When displaying the error message contained in an exception originated from TH code, we need to make sure that the error message itself does not contain an exception. For example, when executing the following splice:

$( error ("foo " ++ error "bar") )

the message for the outer exception is a thunk which will throw the inner exception when evaluated.

For this reason, we display the message of a TH exception using the ‘safeShowException’ function, which recursively catches any exception thrown when showing an error message.

To call runQ in the Tc monad, we need to make TcM an instance of Quasi:

Note [Freshen reified GADT constructors’ universal tyvars]

[note link]

Suppose one were to reify this GADT:

data a :~: b where
  Refl :: forall a b. (a ~ b) => a :~: b

We ought to be careful here about the uniques we give to the occurrences of a and b in this definition. That is because in the original DataCon, all uses of a and b have the same unique, since a and b are both universally quantified type variables–that is, they are used in both the (:~:) tycon as well as in the constructor type signature. But when we turn the DataCon definition into the reified one, the a and b in the constructor type signature becomes differently scoped than the a and b in data a :~: b.

While it wouldn’t technically be wrong per se to re-use the same uniques for a and b across these two different scopes, it’s somewhat annoying for end users of Template Haskell, since they wouldn’t be able to rely on the assumption that all TH names have globally distinct uniques (#13885). For this reason, we freshen the universally quantified tyvars that go into the reified GADT constructor type signature to give them distinct uniques from their counterparts in the tycon.

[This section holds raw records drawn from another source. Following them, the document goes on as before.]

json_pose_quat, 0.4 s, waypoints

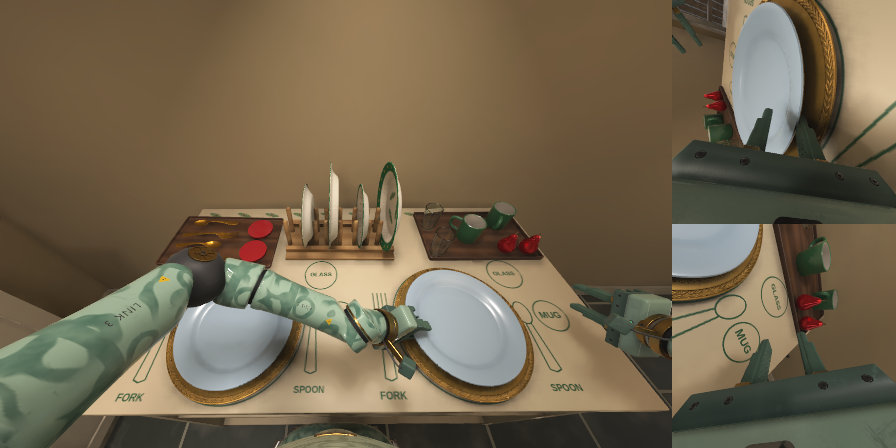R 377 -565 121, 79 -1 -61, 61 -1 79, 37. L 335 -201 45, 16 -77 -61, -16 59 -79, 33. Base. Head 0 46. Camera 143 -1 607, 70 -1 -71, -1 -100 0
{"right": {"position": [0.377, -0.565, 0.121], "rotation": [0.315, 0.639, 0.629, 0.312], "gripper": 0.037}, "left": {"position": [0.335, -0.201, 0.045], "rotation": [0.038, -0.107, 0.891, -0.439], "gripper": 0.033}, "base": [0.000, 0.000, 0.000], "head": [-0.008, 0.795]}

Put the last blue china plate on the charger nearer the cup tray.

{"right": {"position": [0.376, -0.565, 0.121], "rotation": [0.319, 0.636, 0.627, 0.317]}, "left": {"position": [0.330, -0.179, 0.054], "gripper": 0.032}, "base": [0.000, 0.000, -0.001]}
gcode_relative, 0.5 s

Note [Reifying field labels]

[note link]

When reifying a datatype declared with DuplicateRecordFields enabled, we want the reified names of the fields to be labels rather than selector functions. That is, we want (reify ‘’T) and (reify ‘foo) to produce

data T = MkT { foo :: Int }
foo :: T -> Int

rather than

data T = MkT { $sel:foo:MkT :: Int }
$sel:foo:MkT :: T -> Int

because otherwise TH code that uses the field names as strings will silently do the wrong thing. Thus we use the field label (e.g. foo) as the OccName, rather than the selector (e.g. $sel:foo:MkT). Since the Orig name M.foo isn’t in the environment, NameG can’t be used to represent such fields. Instead, reifyFieldLabel uses NameQ.

However, this means that extracting the field name from the output of reify, and trying to reify it again, may fail with an ambiguity error if there are multiple such fields defined in the module (see the test case overloadedrecflds/should_fail/T11103.hs). The “proper” fix requires changes to the TH AST to make it able to represent duplicate record fields.